Efficacy of dehydroepiandrosterone (DHEA) supplementation for in vitro fertilization and embryo transfer cycles: a systematic review and meta-analysis.

Dehydroepiandrosterone (DHEA) supplementation might hold some promise in vitro fertilization and embryo transfer cycles. However, the results remain controversial. We conducted a systematic review and meta-analysis to evaluate the efficacy of DHEA in patients for in vitro fertilization. PubMed, EMbase, Web of science, EBSCO and Cochrane library databases were systematically searched. Randomized controlled trials (RCTs) assessing the effect of DHEA versus placebo on in vitro fertilization were included. Two investigators independently searched articles, extracted data and assessed the quality of included studies. The primary outcomes were clinical pregnancy and live birth rate. Meta-analysis was performed using random-effect model. Six RCTs involving 745 patients were included in the meta-analysis.

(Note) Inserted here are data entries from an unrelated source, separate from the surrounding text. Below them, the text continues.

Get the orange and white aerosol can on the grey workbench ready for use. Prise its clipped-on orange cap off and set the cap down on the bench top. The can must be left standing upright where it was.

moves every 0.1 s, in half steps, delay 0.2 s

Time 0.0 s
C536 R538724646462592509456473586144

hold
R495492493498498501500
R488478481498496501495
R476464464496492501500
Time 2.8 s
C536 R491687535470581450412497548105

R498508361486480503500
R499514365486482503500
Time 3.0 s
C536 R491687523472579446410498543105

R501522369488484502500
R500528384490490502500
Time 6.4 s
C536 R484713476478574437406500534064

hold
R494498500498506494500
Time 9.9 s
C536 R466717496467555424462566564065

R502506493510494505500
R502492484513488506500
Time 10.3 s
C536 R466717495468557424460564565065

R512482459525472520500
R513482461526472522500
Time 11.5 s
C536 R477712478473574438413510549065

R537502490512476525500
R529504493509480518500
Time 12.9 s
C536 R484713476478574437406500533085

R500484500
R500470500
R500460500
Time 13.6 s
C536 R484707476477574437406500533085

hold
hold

Overall, compared with placebo, DHEA supplementation was associated with the significant increase in clinical pregnancy (OR = 1.45; 95% CI = 1.04-2.03; p = .03), live birth rate (OR = 2.70; 95% CI = 1.24-5.85; p = .01) and endometrial thickness (Std. mean difference = 0.67; 95% CI = 0.02-1.32; p = .04) but showed no influence on E2 on hCG day (Std. mean difference = 0.69; 95% CI = -0.46 to 1.85; p = .24), embryos transferred (Std. mean difference = 0.42; 95% CI = -0.04 to 0.88; p = .07) and miscarriage rate (OR = 0.43; 95% CI = 0.03-6.66; p = .55). DHEA supplementation could significantly improve clinical pregnancy, live birth rate, endometrial thickness and retrieved oocytes but failed to alter E2 on hCG day, embryos transferred and miscarriage rate.